I recently learned of Bowie’s numerical method for solving ordinary differential equations of the form
y″ = f(y)
via Alex Scarazzini’s masters thesis [1].
The only reference I’ve been able to find for the method, other than [1], is the NASA Orbital Flight Handbook from 1963. The handbook describes the method as “a method employed by C. Bowie and incorporated in many Martin programs” and says nothing more about its origin.
Martin Company
What does it mean by “Martin programs”? The first line of the foreword of the manual says
This handbook has been produced by the Space Systems Division of the Martin Company under Contract NAS8-S03l with the George C. Marshall Space Flight Center of the National Aeronautics and Space Administration.
The Martin Company was the Glenn L. Martin Company, which became Martin Marietta after merging with American-Marietta Corporation in 1961. The handbook was written after the merger but used the older name. Martin Marietta would go on to become Lockheed Martin in 1995.
Bowie’s method was used “in many Martin programs” and yet is practically unknown in academic circles. Scarazzini’s thesis shows the method works well for his problem.
Nonlinear pendulum
My first thought when I saw the form of differential equations Bowie’s method solves was the nonlinear pendulum equation
y″ = − sin(y)
where the initial displacement y(0) is too large for the approximation sin θ ≈ θ to be sufficiently accurate. I wrote some Python code to try out Bowie’s method on this equation.
import numpy as np
N = 100
y = np.zeros(N)
yp = np.zeros(N) # y'
y[0] = 1
yp[0] = 0
T = 4*ellipk(np.sin(y[0]/2)**2)
h = T/N
f = lambda x: -np.sin(x)
fp = lambda x: -np.cos(x) # f'
fpp = lambda x: np.sin(x) # f''
for n in range(0, N-1):
y[n+1] = y[n] + h*yp[n] + 0.5*h**2*f(y[n]) + \
(h**3/6)*fp(y[n])*yp[n] + \
(h**4/24)*(fpp(yp[n])*yp[n]**2 + fp(y[n])*f(y[n]))
yp[n+1] = yp[n] + h*f(y[n]) + 0.5*h**2*fp(y[n])*yp[n] + \
(h**3/6)*(fpp(yp[n])*yp[n]**2 + fp(y[n])*f(y[n]))
(Update: The code above was updated January 4, 2026 to fix a bug.)
Here’s a graph of the numerical solution.
The solution looks like a cosine, but it isn’t exactly. As I explain here,
The solution to the nonlinear pendulum equation is also periodic, though the solution is a combination of Jacobi functions rather than a combination of trig functions. The difference between the two solutions is small when θ0 is small, but becomes more significant as θ0 increases.

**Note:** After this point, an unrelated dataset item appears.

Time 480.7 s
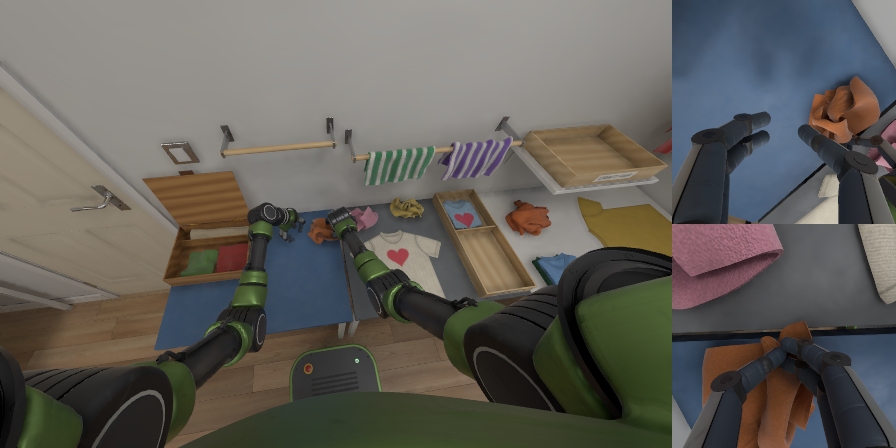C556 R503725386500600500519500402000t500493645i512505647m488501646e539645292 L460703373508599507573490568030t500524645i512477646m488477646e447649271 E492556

The difference in the periods is more evident than the difference in shape for the two waves. The period of the nonlinear solution is longer than that of the linearized solution.
That’s why the period T in the code is not
2π = 6.28
but rather
4 K(sin² θ0/2) = 6.70.
You’ll also see the period of the nonlinear pendulum given as 4 K(sin θ0/2). As pointed out in the article linked above,
There are two conventions for defining the complete elliptic integral of the first kind. SciPy uses a convention for K that requires us to square the argument.
Related posts
[1] Alex Scarazzini.3D Visualization of a Schwarzschild Black Hole Environment. University of Bern. August 2025.
I believe the expression “fpp(yp[n])**2” should be “fpp(y[n]) * (yp[n])**2″ in both formulas. This is best seen by writing y” = k f(y), where f and its derivatives are dimensionless and k has the units of 1/h^2. The formulas are then just Taylor series expansions in which higher derivatives of y are written in terms of f.
It was fascinating to see this application of numerical analysis to aerospace.
I double checked the formulas with page 30 of Alex Scarazzini’s thesis. If there’s an error, it’s in the thesis too. The code in the thesis was thoroughly tested in the course of writing the thesis, though perhaps the equations and the code don’t match.
Interesting. The error must be a typo in the thesis, because the code that implemented the method has had such a venerable history. The tipoff is that f and its derivatives are functions of t, so it’s hard to see how an approximation can include a term that’s a derivative of f(y’).
I can’t find the Scarazzini thesis on line. The original (?) source for Bowie’s method is on pages IV-8 and IV-9 of NASA Orbital Flight Handbook Part 1, available at https://ntrs.nasa.gov/api/citations/19630011221/downloads/19630011221.pdf
That description is hard to understand, and it’s hard to see the relationship to the code in this post.
Around 30 years ago I wrote a Borland Pascal program that contained every numerical integration method I could find, plus some I invented.
I tested them all on equations with available analytic solutions. One method failed to give the claimed order of accuracy, and I was able to find a typo in the book by systematically varying all the coefficients until the accuracy improved. I wrote the correction in a library book in ink.
@asada: You were right about the bug fix.
@Tom: The thesis hasn’t been posted publicly yet.